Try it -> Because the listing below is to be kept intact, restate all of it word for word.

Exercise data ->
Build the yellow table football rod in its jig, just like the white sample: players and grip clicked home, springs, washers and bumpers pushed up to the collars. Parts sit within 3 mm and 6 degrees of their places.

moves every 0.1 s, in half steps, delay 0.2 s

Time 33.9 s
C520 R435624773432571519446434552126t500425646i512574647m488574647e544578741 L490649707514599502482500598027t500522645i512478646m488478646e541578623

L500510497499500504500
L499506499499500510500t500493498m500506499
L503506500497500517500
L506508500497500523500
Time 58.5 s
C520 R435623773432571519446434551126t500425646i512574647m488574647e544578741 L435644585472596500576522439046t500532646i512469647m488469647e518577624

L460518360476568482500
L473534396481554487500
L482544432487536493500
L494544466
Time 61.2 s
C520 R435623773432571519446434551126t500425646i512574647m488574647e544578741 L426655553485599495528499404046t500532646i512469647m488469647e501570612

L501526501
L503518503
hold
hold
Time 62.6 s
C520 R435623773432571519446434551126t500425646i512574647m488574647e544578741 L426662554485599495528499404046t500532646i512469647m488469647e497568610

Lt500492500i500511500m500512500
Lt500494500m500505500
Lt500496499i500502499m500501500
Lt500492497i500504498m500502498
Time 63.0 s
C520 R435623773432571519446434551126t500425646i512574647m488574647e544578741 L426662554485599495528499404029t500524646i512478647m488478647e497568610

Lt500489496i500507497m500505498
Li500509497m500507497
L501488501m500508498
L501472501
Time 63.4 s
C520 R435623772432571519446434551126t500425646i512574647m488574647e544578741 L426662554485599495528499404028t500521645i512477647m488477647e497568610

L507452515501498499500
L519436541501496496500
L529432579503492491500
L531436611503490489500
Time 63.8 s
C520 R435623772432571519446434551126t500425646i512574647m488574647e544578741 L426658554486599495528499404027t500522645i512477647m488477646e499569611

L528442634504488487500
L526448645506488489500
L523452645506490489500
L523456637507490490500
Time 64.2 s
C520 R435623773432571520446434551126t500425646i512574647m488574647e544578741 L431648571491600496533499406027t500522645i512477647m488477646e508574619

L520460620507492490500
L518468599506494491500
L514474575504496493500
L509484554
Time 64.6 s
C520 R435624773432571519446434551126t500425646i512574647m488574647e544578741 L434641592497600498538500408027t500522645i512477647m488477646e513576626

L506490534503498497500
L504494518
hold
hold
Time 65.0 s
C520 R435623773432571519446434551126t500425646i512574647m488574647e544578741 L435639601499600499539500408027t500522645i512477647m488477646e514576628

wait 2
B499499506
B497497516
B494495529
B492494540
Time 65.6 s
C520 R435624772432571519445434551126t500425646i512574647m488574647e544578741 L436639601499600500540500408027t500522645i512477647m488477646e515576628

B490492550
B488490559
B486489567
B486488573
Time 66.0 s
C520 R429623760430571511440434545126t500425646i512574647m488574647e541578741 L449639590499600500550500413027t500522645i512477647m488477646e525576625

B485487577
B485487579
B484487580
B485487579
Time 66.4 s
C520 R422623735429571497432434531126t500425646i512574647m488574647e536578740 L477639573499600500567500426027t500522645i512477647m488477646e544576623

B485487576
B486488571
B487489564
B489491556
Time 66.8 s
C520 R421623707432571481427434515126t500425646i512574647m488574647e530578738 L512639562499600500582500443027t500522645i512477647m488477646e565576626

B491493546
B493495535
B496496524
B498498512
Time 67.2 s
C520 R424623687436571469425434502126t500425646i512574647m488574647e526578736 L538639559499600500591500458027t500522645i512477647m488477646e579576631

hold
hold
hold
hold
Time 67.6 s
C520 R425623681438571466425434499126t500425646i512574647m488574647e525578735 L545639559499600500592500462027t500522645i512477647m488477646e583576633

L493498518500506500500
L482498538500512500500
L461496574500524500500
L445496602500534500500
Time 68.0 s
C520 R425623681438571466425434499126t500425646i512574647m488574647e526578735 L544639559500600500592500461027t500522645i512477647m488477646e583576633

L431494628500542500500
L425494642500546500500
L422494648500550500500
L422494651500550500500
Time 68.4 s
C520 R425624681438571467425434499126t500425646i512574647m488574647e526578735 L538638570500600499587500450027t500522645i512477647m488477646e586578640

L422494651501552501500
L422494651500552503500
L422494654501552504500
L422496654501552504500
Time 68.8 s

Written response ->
Build the yellow table football rod in its jig, just like the white sample: players and grip clicked home, springs, washers and bumpers pushed up to the collars. Parts sit within 3 mm and 6 degrees of their places.

moves every 0.1 s, in half steps, delay 0.2 s

Time 33.9 s
C520 R435624773432571519446434552126t500425646i512574647m488574647e544578741 L490649707514599502482500598027t500522645i512478646m488478646e541578623

L500510497499500504500
L499506499499500510500t500493498m500506499
L503506500497500517500
L506508500497500523500
Time 58.5 s
C520 R435623773432571519446434551126t500425646i512574647m488574647e544578741 L435644585472596500576522439046t500532646i512469647m488469647e518577624

L460518360476568482500
L473534396481554487500
L482544432487536493500
L494544466
Time 61.2 s
C520 R435623773432571519446434551126t500425646i512574647m488574647e544578741 L426655553485599495528499404046t500532646i512469647m488469647e501570612

L501526501
L503518503
hold
hold
Time 62.6 s
C520 R435623773432571519446434551126t500425646i512574647m488574647e544578741 L426662554485599495528499404046t500532646i512469647m488469647e497568610

Lt500492500i500511500m500512500
Lt500494500m500505500
Lt500496499i500502499m500501500
Lt500492497i500504498m500502498
Time 63.0 s
C520 R435623773432571519446434551126t500425646i512574647m488574647e544578741 L426662554485599495528499404029t500524646i512478647m488478647e497568610

Lt500489496i500507497m500505498
Li500509497m500507497
L501488501m500508498
L501472501
Time 63.4 s
C520 R435623772432571519446434551126t500425646i512574647m488574647e544578741 L426662554485599495528499404028t500521645i512477647m488477647e497568610

L507452515501498499500
L519436541501496496500
L529432579503492491500
L531436611503490489500
Time 63.8 s
C520 R435623772432571519446434551126t500425646i512574647m488574647e544578741 L426658554486599495528499404027t500522645i512477647m488477646e499569611

L528442634504488487500
L526448645506488489500
L523452645506490489500
L523456637507490490500
Time 64.2 s
C520 R435623773432571520446434551126t500425646i512574647m488574647e544578741 L431648571491600496533499406027t500522645i512477647m488477646e508574619

L520460620507492490500
L518468599506494491500
L514474575504496493500
L509484554
Time 64.6 s
C520 R435624773432571519446434551126t500425646i512574647m488574647e544578741 L434641592497600498538500408027t500522645i512477647m488477646e513576626

L506490534503498497500
L504494518
hold
hold
Time 65.0 s
C520 R435623773432571519446434551126t500425646i512574647m488574647e544578741 L435639601499600499539500408027t500522645i512477647m488477646e514576628

wait 2
B499499506
B497497516
B494495529
B492494540
Time 65.6 s
C520 R435624772432571519445434551126t500425646i512574647m488574647e544578741 L436639601499600500540500408027t500522645i512477647m488477646e515576628

B490492550
B488490559
B486489567
B486488573
Time 66.0 s
C520 R429623760430571511440434545126t500425646i512574647m488574647e541578741 L449639590499600500550500413027t500522645i512477647m488477646e525576625

B485487577
B485487579
B484487580
B485487579
Time 66.4 s
C520 R422623735429571497432434531126t500425646i512574647m488574647e536578740 L477639573499600500567500426027t500522645i512477647m488477646e544576623

B485487576
B486488571
B487489564
B489491556
Time 66.8 s
C520 R421623707432571481427434515126t500425646i512574647m488574647e530578738 L512639562499600500582500443027t500522645i512477647m488477646e565576626

B491493546
B493495535
B496496524
B498498512
Time 67.2 s
C520 R424623687436571469425434502126t500425646i512574647m488574647e526578736 L538639559499600500591500458027t500522645i512477647m488477646e579576631

hold
hold
hold
hold
Time 67.6 s
C520 R425623681438571466425434499126t500425646i512574647m488574647e525578735 L545639559499600500592500462027t500522645i512477647m488477646e583576633

L493498518500506500500
L482498538500512500500
L461496574500524500500
L445496602500534500500
Time 68.0 s
C520 R425623681438571466425434499126t500425646i512574647m488574647e526578735 L544639559500600500592500461027t500522645i512477647m488477646e583576633

L431494628500542500500
L425494642500546500500
L422494648500550500500
L422494651500550500500
Time 68.4 s
C520 R425624681438571467425434499126t500425646i512574647m488574647e526578735 L538638570500600499587500450027t500522645i512477647m488477646e586578640

L422494651501552501500
L422494651500552503500
L422494654501552504500
L422496654501552504500
Time 68.8 s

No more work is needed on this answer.